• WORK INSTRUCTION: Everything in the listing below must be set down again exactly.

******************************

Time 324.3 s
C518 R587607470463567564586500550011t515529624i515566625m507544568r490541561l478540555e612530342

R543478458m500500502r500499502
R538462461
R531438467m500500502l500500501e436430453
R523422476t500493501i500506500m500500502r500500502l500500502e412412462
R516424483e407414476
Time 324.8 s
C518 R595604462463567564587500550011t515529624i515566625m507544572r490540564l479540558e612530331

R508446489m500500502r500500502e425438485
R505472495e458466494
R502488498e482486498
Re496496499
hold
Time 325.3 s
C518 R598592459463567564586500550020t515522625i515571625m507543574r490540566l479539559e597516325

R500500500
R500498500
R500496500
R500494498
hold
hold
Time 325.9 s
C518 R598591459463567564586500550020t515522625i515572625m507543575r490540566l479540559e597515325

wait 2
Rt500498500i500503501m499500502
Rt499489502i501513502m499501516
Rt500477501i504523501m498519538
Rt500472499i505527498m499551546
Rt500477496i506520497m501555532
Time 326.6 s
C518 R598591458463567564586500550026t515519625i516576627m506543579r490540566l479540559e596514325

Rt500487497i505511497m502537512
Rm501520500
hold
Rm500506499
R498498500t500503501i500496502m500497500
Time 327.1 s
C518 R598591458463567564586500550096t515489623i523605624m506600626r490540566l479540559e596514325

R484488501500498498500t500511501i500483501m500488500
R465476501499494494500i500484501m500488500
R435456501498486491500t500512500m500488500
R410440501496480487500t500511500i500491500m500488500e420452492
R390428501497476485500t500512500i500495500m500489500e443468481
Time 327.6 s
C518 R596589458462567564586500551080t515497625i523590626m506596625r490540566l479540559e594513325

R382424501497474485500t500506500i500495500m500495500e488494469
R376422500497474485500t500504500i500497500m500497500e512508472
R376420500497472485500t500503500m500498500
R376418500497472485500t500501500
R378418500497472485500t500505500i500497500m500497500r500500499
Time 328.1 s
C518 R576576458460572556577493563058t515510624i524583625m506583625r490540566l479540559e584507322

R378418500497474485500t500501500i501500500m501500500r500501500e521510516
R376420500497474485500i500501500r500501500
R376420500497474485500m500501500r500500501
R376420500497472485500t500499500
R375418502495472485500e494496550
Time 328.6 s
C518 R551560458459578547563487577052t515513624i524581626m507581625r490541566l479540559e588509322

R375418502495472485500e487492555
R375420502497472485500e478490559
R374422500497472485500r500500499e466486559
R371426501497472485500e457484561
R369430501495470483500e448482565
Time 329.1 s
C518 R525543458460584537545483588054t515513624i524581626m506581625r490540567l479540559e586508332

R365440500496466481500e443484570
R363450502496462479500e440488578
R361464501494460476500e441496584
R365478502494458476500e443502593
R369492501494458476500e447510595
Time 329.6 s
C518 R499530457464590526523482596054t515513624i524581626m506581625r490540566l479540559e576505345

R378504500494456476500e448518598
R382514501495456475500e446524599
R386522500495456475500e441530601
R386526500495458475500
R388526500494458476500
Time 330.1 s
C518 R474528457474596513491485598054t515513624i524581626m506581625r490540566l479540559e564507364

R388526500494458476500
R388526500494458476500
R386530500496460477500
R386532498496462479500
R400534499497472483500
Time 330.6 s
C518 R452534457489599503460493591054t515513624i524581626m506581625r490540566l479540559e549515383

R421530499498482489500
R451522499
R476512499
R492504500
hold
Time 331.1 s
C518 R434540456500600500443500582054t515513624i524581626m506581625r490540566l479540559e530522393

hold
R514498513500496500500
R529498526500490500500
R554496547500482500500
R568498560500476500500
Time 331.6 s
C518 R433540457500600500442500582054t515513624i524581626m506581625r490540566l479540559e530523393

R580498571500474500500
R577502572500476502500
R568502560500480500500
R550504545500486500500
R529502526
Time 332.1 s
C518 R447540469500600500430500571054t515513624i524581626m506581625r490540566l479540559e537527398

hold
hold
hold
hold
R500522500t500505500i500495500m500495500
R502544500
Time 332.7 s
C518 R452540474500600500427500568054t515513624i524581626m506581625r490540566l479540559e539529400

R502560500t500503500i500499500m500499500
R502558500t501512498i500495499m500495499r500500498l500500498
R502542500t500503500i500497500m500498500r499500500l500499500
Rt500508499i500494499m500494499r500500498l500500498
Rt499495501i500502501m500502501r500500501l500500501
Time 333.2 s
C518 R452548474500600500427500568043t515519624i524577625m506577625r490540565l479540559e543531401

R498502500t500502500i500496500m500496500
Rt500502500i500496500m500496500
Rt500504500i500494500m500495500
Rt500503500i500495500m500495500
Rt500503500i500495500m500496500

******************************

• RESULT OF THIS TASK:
Time 324.3 s
C518 R587607470463567564586500550011t515529624i515566625m507544568r490541561l478540555e612530342

R543478458m500500502r500499502
R538462461
R531438467m500500502l500500501e436430453
R523422476t500493501i500506500m500500502r500500502l500500502e412412462
R516424483e407414476
Time 324.8 s
C518 R595604462463567564587500550011t515529624i515566625m507544572r490540564l479540558e612530331

R508446489m500500502r500500502e425438485
R505472495e458466494
R502488498e482486498
Re496496499
hold
Time 325.3 s
C518 R598592459463567564586500550020t515522625i515571625m507543574r490540566l479539559e597516325

R500500500
R500498500
R500496500
R500494498
hold
hold
Time 325.9 s
C518 R598591459463567564586500550020t515522625i515572625m507543575r490540566l479540559e597515325

wait 2
Rt500498500i500503501m499500502
Rt499489502i501513502m499501516
Rt500477501i504523501m498519538
Rt500472499i505527498m499551546
Rt500477496i506520497m501555532
Time 326.6 s
C518 R598591458463567564586500550026t515519625i516576627m506543579r490540566l479540559e596514325

Rt500487497i505511497m502537512
Rm501520500
hold
Rm500506499
R498498500t500503501i500496502m500497500
Time 327.1 s
C518 R598591458463567564586500550096t515489623i523605624m506600626r490540566l479540559e596514325

R484488501500498498500t500511501i500483501m500488500
R465476501499494494500i500484501m500488500
R435456501498486491500t500512500m500488500
R410440501496480487500t500511500i500491500m500488500e420452492
R390428501497476485500t500512500i500495500m500489500e443468481
Time 327.6 s
C518 R596589458462567564586500551080t515497625i523590626m506596625r490540566l479540559e594513325

R382424501497474485500t500506500i500495500m500495500e488494469
R376422500497474485500t500504500i500497500m500497500e512508472
R376420500497472485500t500503500m500498500
R376418500497472485500t500501500
R378418500497472485500t500505500i500497500m500497500r500500499
Time 328.1 s
C518 R576576458460572556577493563058t515510624i524583625m506583625r490540566l479540559e584507322

R378418500497474485500t500501500i501500500m501500500r500501500e521510516
R376420500497474485500i500501500r500501500
R376420500497474485500m500501500r500500501
R376420500497472485500t500499500
R375418502495472485500e494496550
Time 328.6 s
C518 R551560458459578547563487577052t515513624i524581626m507581625r490541566l479540559e588509322

R375418502495472485500e487492555
R375420502497472485500e478490559
R374422500497472485500r500500499e466486559
R371426501497472485500e457484561
R369430501495470483500e448482565
Time 329.1 s
C518 R525543458460584537545483588054t515513624i524581626m506581625r490540567l479540559e586508332

R365440500496466481500e443484570
R363450502496462479500e440488578
R361464501494460476500e441496584
R365478502494458476500e443502593
R369492501494458476500e447510595
Time 329.6 s
C518 R499530457464590526523482596054t515513624i524581626m506581625r490540566l479540559e576505345

R378504500494456476500e448518598
R382514501495456475500e446524599
R386522500495456475500e441530601
R386526500495458475500
R388526500494458476500
Time 330.1 s
C518 R474528457474596513491485598054t515513624i524581626m506581625r490540566l479540559e564507364

R388526500494458476500
R388526500494458476500
R386530500496460477500
R386532498496462479500
R400534499497472483500
Time 330.6 s
C518 R452534457489599503460493591054t515513624i524581626m506581625r490540566l479540559e549515383

R421530499498482489500
R451522499
R476512499
R492504500
hold
Time 331.1 s
C518 R434540456500600500443500582054t515513624i524581626m506581625r490540566l479540559e530522393

hold
R514498513500496500500
R529498526500490500500
R554496547500482500500
R568498560500476500500
Time 331.6 s
C518 R433540457500600500442500582054t515513624i524581626m506581625r490540566l479540559e530523393

R580498571500474500500
R577502572500476502500
R568502560500480500500
R550504545500486500500
R529502526
Time 332.1 s
C518 R447540469500600500430500571054t515513624i524581626m506581625r490540566l479540559e537527398

hold
hold
hold
hold
R500522500t500505500i500495500m500495500
R502544500
Time 332.7 s
C518 R452540474500600500427500568054t515513624i524581626m506581625r490540566l479540559e539529400

R502560500t500503500i500499500m500499500
R502558500t501512498i500495499m500495499r500500498l500500498
R502542500t500503500i500497500m500498500r499500500l500499500
Rt500508499i500494499m500494499r500500498l500500498
Rt499495501i500502501m500502501r500500501l500500501
Time 333.2 s
C518 R452548474500600500427500568043t515519624i524577625m506577625r490540565l479540559e543531401

R498502500t500502500i500496500m500496500
Rt500502500i500496500m500496500
Rt500504500i500494500m500495500
Rt500503500i500495500m500495500
Rt500503500i500495500m500496500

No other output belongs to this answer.